Retail sales rose 0.7% in July, well above expectations, and showing a strong start to the important back-to-school shopping season, the Census Bureau reported today.

July was the fourth consecutive month of higher retail sales, month-over-month, once again showing the resilience of the American consumer.

On an annual basis, sales were up 3.2% over July, 2022.

The July numbers are good news for retailers, who have been banking on strong back-to-school spending in July and August.

Economists have been warning since the beginning of the year that a significant spending slowdown was coming. Now most are saying that while the slowdown is arriving later - and far less dramatically - a slowdown in the pace of spending is inevitable.

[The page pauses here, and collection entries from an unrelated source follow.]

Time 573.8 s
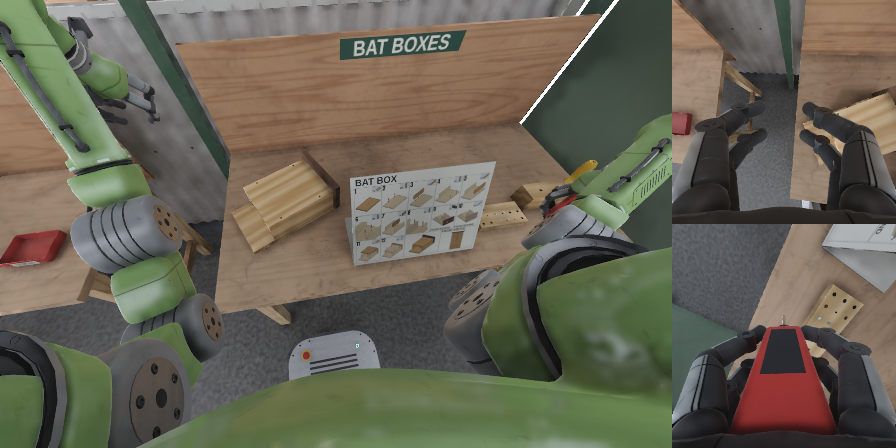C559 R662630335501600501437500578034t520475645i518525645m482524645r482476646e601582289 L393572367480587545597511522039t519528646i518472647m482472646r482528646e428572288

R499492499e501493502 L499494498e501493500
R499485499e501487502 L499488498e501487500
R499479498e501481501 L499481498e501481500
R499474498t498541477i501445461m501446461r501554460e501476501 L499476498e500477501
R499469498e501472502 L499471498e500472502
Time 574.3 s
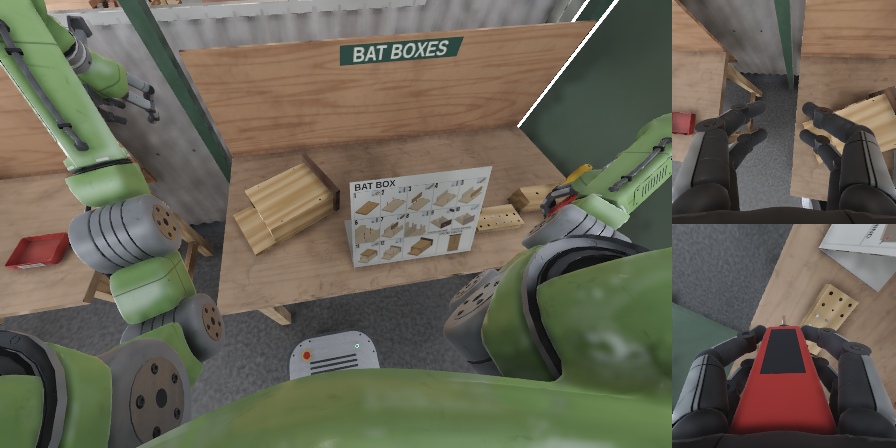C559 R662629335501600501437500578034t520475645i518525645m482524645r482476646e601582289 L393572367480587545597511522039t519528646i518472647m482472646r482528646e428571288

But thus far, there haven’t been many indications of that.

Today’s retail sales news follows last week’s CPI report showing continued easing of inflation, with prices up 0.2% in July.

The retail sales jump in July exceeded the rate of inflation, and showed that Americans are still spending robustly, ringing up $696.4 billion in sales.

Non-store and online retailers were up 10.3% from the previous year, and food service and drinking extablishments were up 11.9% from July, 2022.

The National Retail Federation, which has forecast record levels of back-to-school and back-to-college spending this year, has been warning that the pace of spending is likely to slow.

While the economy, and consumer spending, “was clearly more resilient in the first half of the this year than many expected,” the pace of sales growth “is becoming incrementally slower,” said Jack Kleinhenz, chief economist of the National Retail Federation, commenting last week on the NRF’s monthly economic report.

“Consumers are still spending but are under financial pressure and have been adjusting how much they buy while also shifting from goods to services,” Kleinhenz said.

“While job and wage gains have counterbalanced inflation, the stockpile of savings accumulated during the pandemic is dwindling and is no longer providing as much spending power as was previously available,” he said.

Nikki Baird, vice-president of strategy at Aptos APT , a retail technology company, reacted to the CPI news last week by noting consumers still face pressures that could hurt retail results during the rest of year, “With over $1 trillion in credit card debt, and student loan payments resuming, there are a lot of other pressures on consumer spending looming, Baird said.

That means, Baird said, that “consumer-facing companies will need to have a carefully considered promotional strategy for Holiday 2023. Consumers will definitely be deal-seeking, and looking to feel like they are getting the most for their spend,” she said.

Matt Pavich, senior director of strategy and innovation at Revionics, a retail-tech company, said that while prices are no longer increasing at the same pace as during peak inflation, consumers are still feeling the impact of previous price hikes.

“While inflation has cooled significantly and the economy appears to be in a stronger position than previously projected, consumers are still looking for ways to stretch their spend find good deals.”

Pavich expects those strategies will include shopping promotions, trying private label brans, or switching to lower-priced, better-value retailers.